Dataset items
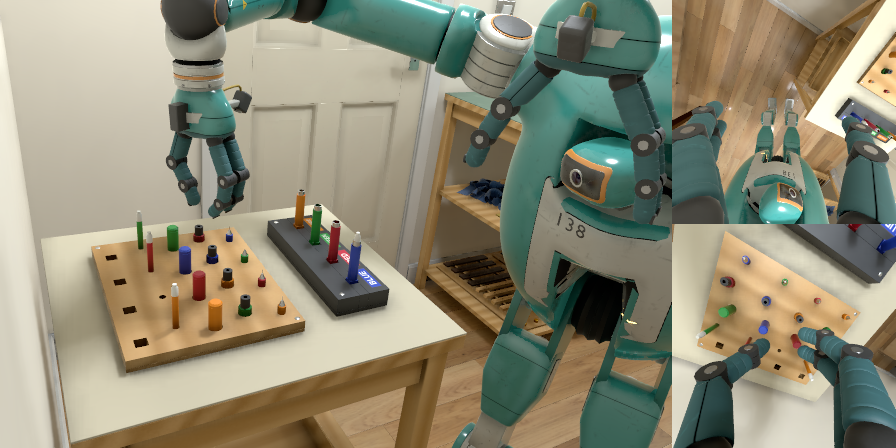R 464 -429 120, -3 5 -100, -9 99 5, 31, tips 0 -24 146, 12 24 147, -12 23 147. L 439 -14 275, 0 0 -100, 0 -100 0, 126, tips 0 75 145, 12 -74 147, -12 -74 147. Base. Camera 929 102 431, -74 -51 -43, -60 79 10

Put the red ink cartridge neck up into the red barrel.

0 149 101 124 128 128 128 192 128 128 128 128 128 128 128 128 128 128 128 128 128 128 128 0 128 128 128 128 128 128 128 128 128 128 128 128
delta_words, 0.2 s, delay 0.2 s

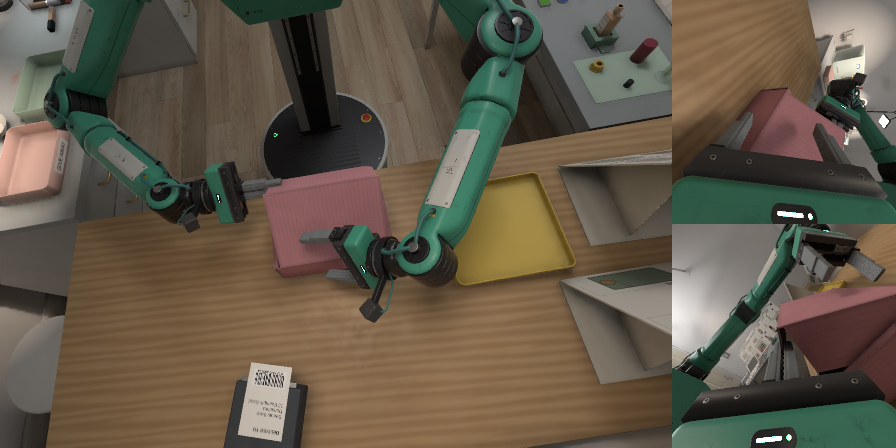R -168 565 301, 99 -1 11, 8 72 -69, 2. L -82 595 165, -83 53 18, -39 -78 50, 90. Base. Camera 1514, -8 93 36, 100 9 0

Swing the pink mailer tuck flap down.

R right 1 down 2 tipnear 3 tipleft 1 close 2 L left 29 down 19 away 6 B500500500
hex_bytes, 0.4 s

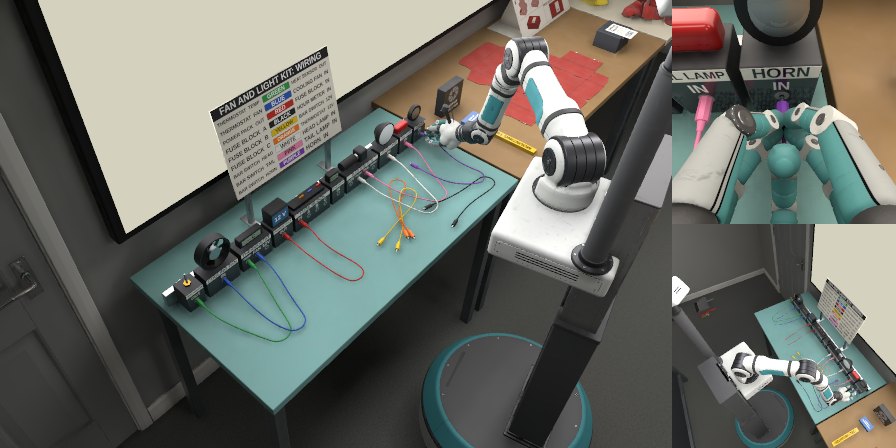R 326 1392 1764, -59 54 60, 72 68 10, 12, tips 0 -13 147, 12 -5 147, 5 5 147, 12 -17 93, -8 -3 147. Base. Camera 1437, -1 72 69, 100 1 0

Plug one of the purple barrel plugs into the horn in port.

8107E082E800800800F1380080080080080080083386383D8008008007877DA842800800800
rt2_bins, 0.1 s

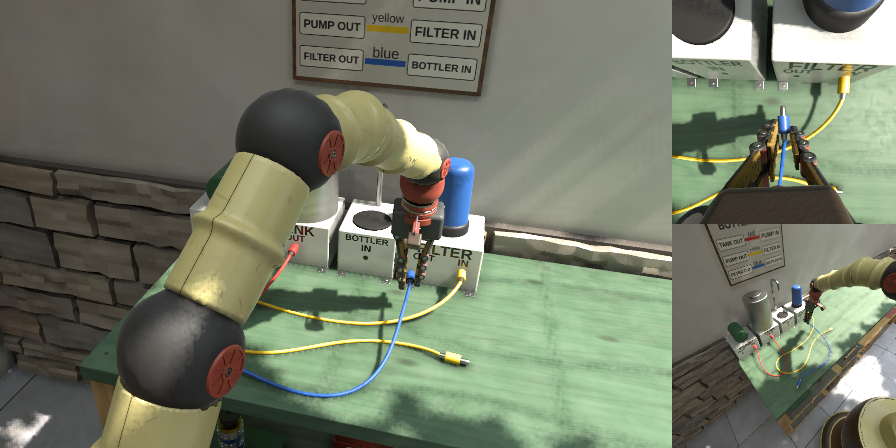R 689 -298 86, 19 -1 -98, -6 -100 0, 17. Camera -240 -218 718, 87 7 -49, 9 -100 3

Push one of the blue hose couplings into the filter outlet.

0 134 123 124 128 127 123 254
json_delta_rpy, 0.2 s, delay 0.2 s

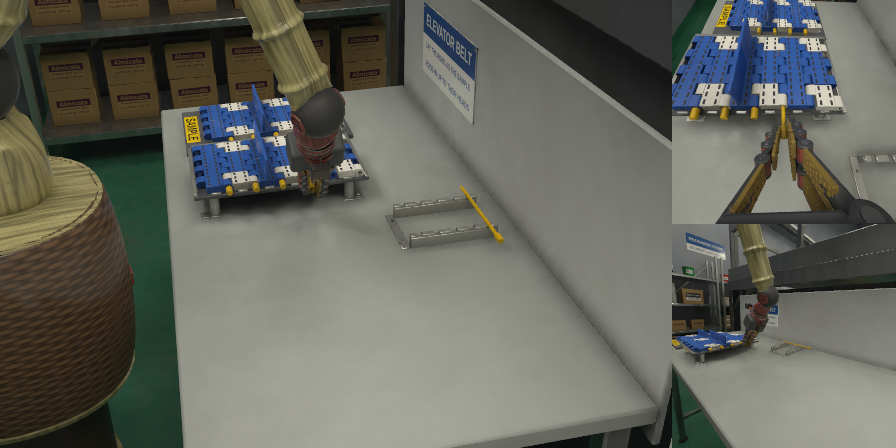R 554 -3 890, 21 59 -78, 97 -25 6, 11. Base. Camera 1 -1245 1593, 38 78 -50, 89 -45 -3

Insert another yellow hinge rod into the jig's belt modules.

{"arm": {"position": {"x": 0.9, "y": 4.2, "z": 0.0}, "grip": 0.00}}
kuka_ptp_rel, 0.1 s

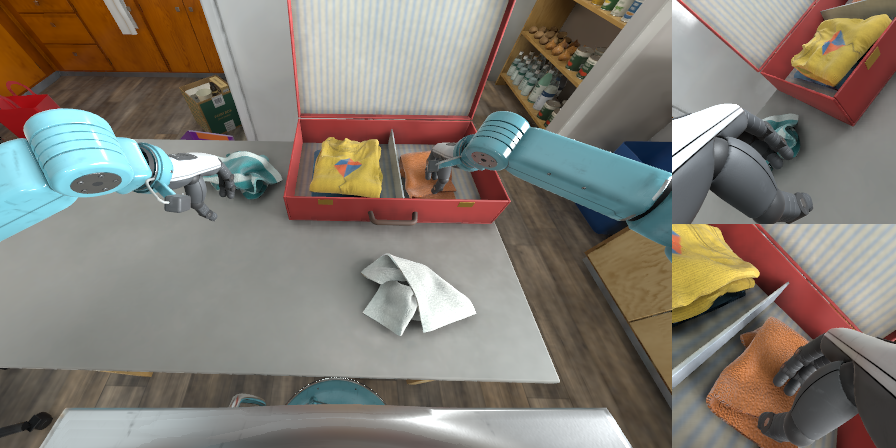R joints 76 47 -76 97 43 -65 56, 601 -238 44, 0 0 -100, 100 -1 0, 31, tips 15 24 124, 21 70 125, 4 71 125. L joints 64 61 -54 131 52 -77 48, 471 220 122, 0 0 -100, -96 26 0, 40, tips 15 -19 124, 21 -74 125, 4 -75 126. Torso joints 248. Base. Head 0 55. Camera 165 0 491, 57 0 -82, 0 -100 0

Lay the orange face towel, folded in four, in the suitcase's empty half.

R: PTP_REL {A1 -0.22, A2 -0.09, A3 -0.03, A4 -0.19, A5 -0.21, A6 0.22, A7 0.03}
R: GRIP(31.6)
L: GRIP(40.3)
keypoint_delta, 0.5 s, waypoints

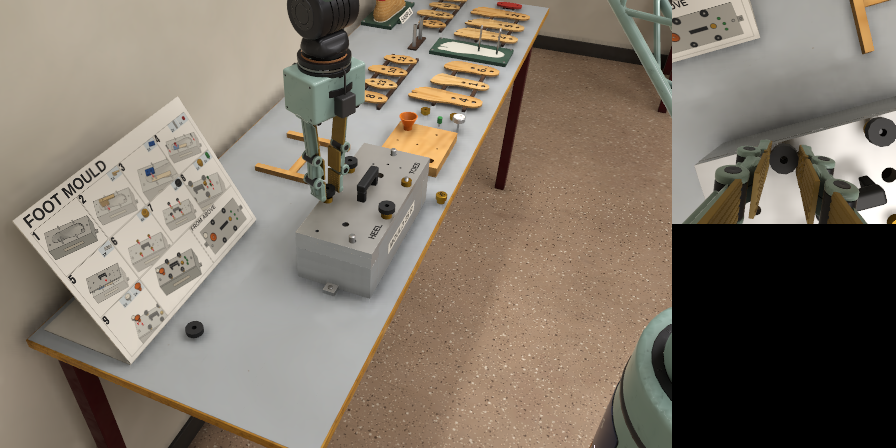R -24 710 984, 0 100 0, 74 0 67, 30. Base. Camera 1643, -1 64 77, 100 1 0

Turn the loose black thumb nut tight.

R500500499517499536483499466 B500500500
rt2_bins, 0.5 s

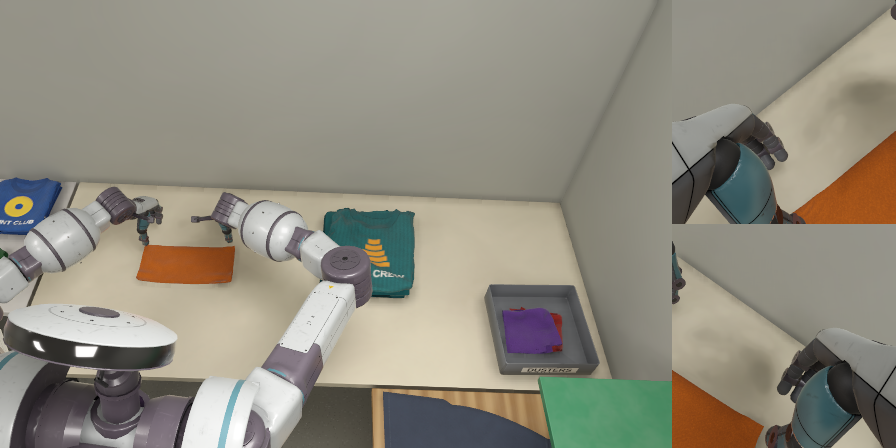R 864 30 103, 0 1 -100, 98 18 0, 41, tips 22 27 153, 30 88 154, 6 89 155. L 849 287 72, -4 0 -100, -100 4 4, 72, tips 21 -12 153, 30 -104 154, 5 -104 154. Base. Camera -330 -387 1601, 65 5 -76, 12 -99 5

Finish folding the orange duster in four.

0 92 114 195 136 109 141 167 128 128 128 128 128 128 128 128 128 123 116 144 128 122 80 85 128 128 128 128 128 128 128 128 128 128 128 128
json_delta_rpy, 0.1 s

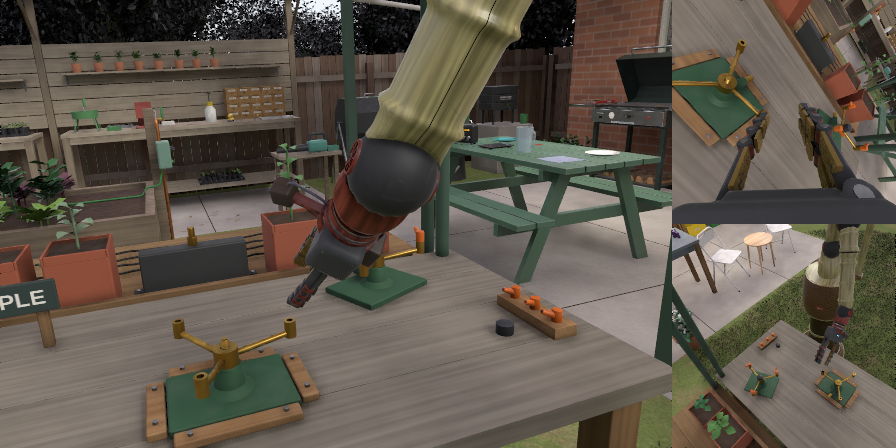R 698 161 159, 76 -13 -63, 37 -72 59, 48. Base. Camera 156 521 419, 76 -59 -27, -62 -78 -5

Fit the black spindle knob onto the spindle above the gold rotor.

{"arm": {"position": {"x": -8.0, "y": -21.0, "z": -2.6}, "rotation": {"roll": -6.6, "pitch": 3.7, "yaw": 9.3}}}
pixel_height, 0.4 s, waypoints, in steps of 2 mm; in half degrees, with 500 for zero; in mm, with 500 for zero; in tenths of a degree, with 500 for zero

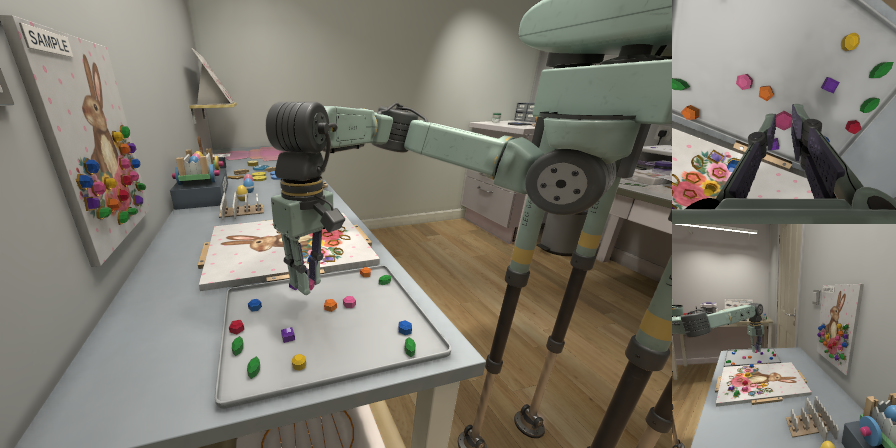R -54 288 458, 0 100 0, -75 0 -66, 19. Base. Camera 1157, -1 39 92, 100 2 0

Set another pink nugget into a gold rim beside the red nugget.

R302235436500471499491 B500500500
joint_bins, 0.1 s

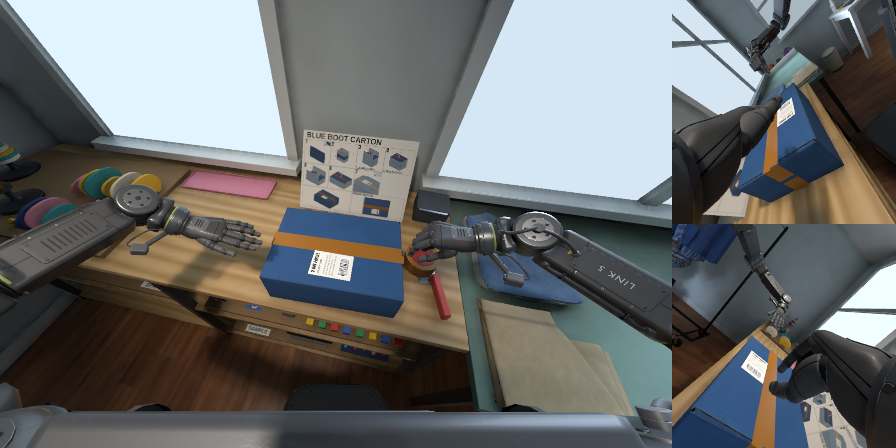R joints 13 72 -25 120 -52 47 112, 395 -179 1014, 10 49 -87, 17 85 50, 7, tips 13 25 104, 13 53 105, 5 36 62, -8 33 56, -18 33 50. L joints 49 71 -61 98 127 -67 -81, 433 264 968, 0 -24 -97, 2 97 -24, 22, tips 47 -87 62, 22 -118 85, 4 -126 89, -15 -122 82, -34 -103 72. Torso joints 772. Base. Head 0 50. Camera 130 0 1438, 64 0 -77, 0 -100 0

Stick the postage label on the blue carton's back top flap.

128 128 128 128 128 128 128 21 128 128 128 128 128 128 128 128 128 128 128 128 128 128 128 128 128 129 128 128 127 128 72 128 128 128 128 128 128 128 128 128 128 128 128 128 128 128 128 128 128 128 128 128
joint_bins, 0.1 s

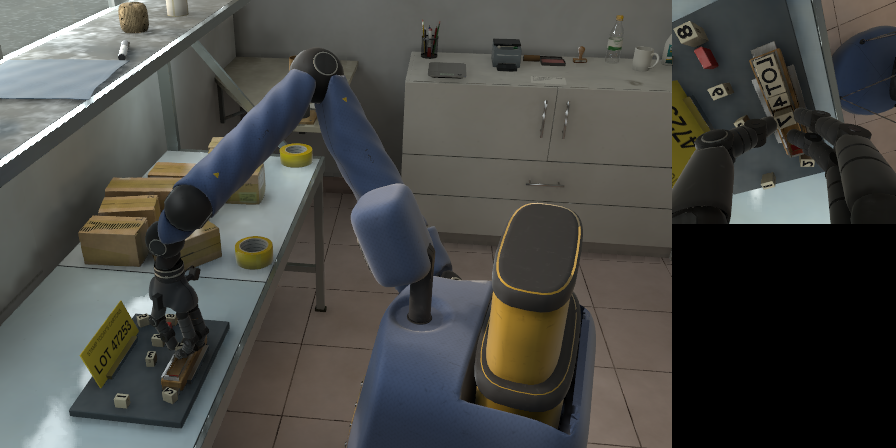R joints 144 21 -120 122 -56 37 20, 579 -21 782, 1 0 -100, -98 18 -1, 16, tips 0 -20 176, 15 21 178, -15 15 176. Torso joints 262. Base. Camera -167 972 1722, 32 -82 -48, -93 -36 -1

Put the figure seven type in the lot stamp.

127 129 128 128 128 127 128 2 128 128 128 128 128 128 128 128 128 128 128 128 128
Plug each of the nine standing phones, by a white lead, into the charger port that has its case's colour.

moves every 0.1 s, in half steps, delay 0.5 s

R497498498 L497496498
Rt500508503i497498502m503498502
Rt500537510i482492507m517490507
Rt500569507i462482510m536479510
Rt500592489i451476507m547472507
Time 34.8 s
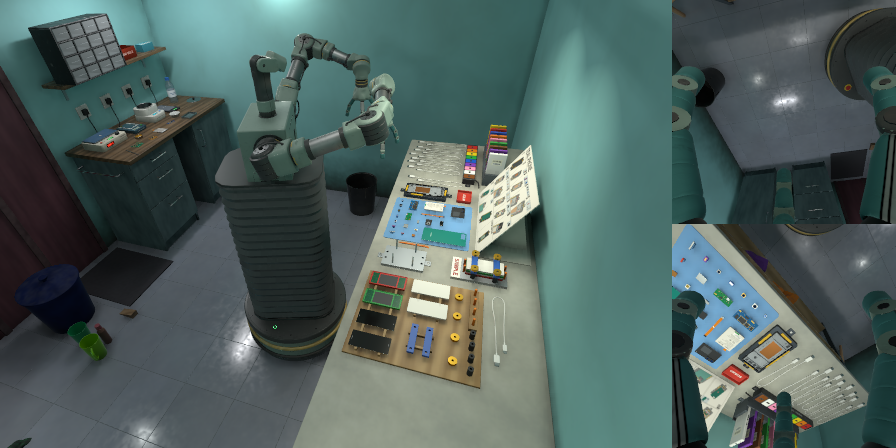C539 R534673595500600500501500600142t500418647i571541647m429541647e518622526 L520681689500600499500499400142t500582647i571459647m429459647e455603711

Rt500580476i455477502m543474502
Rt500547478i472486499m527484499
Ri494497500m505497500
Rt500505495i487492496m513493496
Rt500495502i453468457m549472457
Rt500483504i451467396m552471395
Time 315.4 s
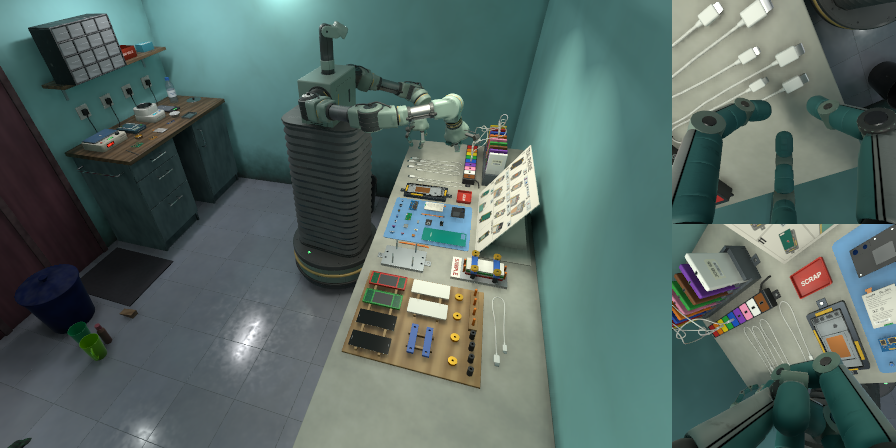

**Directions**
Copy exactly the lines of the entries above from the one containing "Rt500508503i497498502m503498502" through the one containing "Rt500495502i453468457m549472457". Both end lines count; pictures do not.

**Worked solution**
Rt500508503i497498502m503498502
Rt500537510i482492507m517490507
Rt500569507i462482510m536479510
Rt500592489i451476507m547472507
Time 34.8 s
C539 R534673595500600500501500600142t500418647i571541647m429541647e518622526 L520681689500600499500499400142t500582647i571459647m429459647e455603711

Rt500580476i455477502m543474502
Rt500547478i472486499m527484499
Ri494497500m505497500
Rt500505495i487492496m513493496
Rt500495502i453468457m549472457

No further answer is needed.